Building a Bug Reproducer Workflow with Playwright

How to turn fresh bug reports into temporary Playwright tests, run them in a workflow, and push the result back into work tracking.

Posted Apr 17, 2026 Updated Apr 18, 2026

By Yurii Sydorets

5 min read

The goal for this workflow was straightforward: take fresh bug reports, figure out which ones are concrete enough to automate, and run a browser-based reproduction against the existing test setup.

What I did not want was another isolated automation path with its own helpers, its own execution model, and its own idea of what a result looks like. If the repo already has Playwright, the bug reproducer should lean on that instead of pretending to be a separate framework.

Start with triage, not execution

The first part of the workflow has nothing to do with browsers.

It pulls recent bugs from Azure DevOps through MCP, then filters them against a small cache so the same items are not processed over and over again. After that it fetches the full work item details and strips the noisy HTML fields down to plain text.

That gives the agent enough context to answer a simple question:

is this report detailed enough to turn into a runnable test?

That question comes before everything else. If the report is too vague, there is no value in forcing it through Playwright just to get a bad result.

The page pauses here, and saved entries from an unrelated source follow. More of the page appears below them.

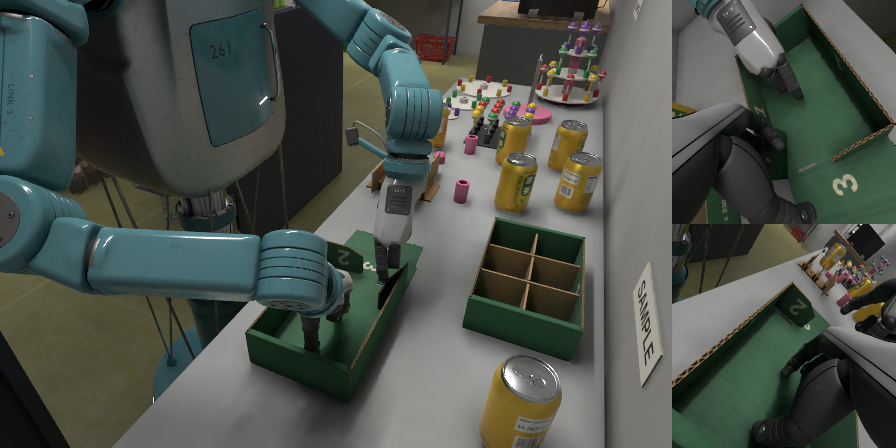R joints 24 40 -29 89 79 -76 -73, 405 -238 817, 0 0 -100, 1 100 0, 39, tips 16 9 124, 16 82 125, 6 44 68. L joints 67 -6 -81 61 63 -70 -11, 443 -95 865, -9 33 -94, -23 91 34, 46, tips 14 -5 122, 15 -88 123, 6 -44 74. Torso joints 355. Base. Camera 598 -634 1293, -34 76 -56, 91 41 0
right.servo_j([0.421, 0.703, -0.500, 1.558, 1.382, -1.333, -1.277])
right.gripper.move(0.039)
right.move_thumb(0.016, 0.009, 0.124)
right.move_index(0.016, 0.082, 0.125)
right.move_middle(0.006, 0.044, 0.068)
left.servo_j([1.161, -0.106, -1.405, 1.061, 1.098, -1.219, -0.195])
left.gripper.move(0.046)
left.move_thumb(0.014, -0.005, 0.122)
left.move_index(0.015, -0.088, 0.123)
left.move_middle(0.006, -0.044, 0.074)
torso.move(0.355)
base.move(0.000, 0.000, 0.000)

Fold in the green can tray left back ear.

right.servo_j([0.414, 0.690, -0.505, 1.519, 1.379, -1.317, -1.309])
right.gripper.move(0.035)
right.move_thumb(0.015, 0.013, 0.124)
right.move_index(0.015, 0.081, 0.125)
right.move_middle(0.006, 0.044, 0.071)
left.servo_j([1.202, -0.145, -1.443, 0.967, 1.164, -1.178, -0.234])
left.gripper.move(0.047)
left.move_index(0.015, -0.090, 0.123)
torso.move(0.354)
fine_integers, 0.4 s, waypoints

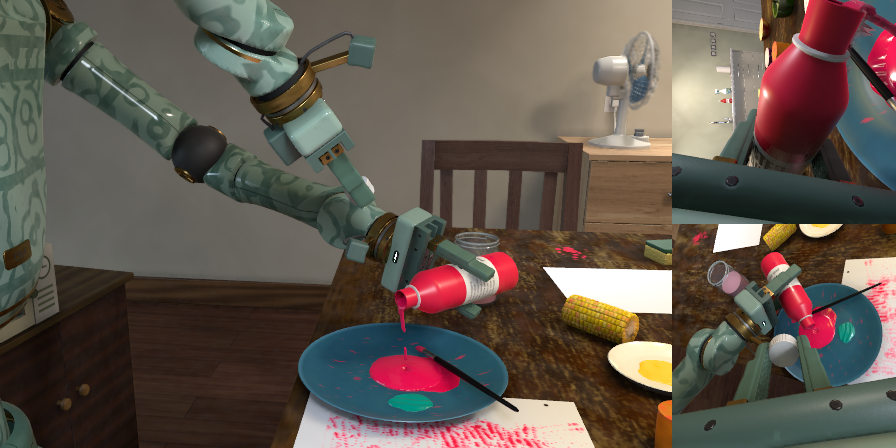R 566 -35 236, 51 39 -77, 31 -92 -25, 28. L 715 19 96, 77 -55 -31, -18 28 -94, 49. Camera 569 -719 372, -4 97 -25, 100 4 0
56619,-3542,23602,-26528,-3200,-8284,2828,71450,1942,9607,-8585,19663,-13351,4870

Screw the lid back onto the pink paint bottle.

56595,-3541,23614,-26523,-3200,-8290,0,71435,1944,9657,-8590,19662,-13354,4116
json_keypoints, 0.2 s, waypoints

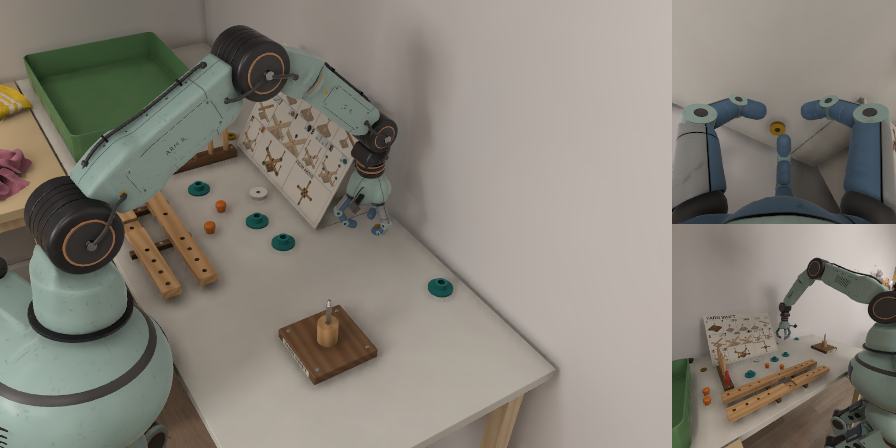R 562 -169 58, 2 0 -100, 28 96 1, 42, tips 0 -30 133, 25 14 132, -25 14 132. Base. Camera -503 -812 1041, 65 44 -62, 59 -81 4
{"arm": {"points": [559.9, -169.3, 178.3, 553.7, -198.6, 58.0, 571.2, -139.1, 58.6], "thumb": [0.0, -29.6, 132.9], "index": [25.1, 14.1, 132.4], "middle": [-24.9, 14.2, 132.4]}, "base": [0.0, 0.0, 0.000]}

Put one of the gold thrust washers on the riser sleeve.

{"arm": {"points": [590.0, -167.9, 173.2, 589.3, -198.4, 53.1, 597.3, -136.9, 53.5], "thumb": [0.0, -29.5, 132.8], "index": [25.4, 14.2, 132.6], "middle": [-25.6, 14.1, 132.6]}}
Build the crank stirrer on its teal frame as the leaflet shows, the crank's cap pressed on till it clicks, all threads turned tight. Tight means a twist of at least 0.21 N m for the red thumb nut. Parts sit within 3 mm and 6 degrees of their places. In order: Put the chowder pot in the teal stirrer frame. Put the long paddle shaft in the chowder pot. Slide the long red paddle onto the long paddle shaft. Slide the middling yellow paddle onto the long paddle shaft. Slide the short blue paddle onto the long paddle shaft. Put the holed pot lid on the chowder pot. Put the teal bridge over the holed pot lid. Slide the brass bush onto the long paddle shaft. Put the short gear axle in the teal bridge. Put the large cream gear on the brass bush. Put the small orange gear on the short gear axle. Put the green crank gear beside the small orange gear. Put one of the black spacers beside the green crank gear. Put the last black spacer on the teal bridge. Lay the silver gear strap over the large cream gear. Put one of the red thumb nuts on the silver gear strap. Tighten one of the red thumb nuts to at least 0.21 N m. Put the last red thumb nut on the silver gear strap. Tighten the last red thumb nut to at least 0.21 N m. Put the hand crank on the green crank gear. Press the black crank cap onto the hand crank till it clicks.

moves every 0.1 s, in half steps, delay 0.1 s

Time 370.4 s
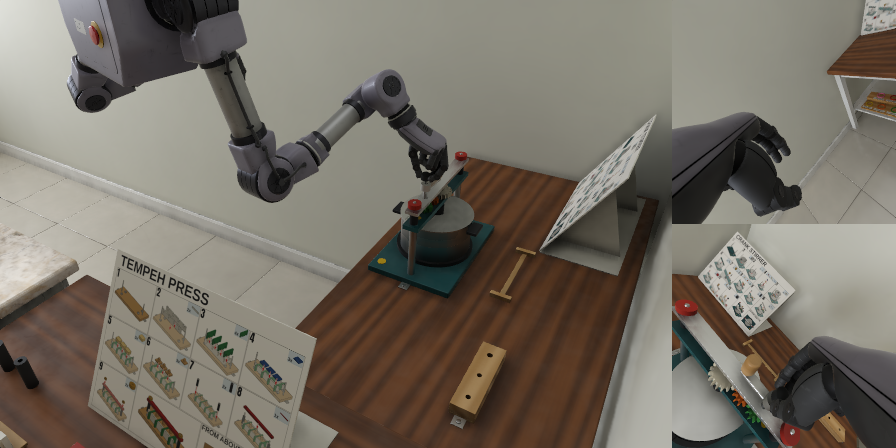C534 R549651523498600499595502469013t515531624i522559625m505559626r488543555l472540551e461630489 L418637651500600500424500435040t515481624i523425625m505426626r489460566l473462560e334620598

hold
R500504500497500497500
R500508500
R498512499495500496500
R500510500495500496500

The workflow handles vague reports explicitly

One rule in this workflow is that “not enough information” is its own outcome.

If the report does not clearly describe where to start, what to do, and what should happen, the workflow does not label the bug as “not reproduced.” It posts an insufficient-information result back to Azure DevOps and sends the item back to the reporter.

That keeps the output honest.

A vague report and a failed reproduction are not the same thing, and the workflow treats them differently on purpose.

The decision is roughly:

  
const actionable =
  hasStartingPoint(description) &&
  hasSteps(description) &&
  hasExpectedVsActual(description);

The agent only generates the test, it does not own the whole run

When a bug looks actionable, the agent writes a temporary Playwright spec and a manifest file that describes what was generated.

That temporary part is important. The workflow is trying to answer whether the bug can be reproduced now. It is not trying to silently turn every bug into permanent test coverage.

The generated spec still stays close to the real suite:

it uses the shared Playwright helpers
it relies on the existing authenticated setup
it uses the configured base URL

So the generated test runs inside the same environment as the rest of the browser suite instead of creating a parallel path just for this workflow.

Why the manifest exists

The manifest is the handoff between reasoning and execution.

The agent decides which specs should exist. The runtime looks at the manifest and executes only those files. That is a cleaner boundary than asking the agent to directly control the whole browser run from start to finish.

The flow becomes:

collect recent bugs
decide which ones are actionable
generate temporary specs
record them in the manifest
let the runtime execute what the manifest describes

That separation makes the workflow easier to reason about and easier to debug.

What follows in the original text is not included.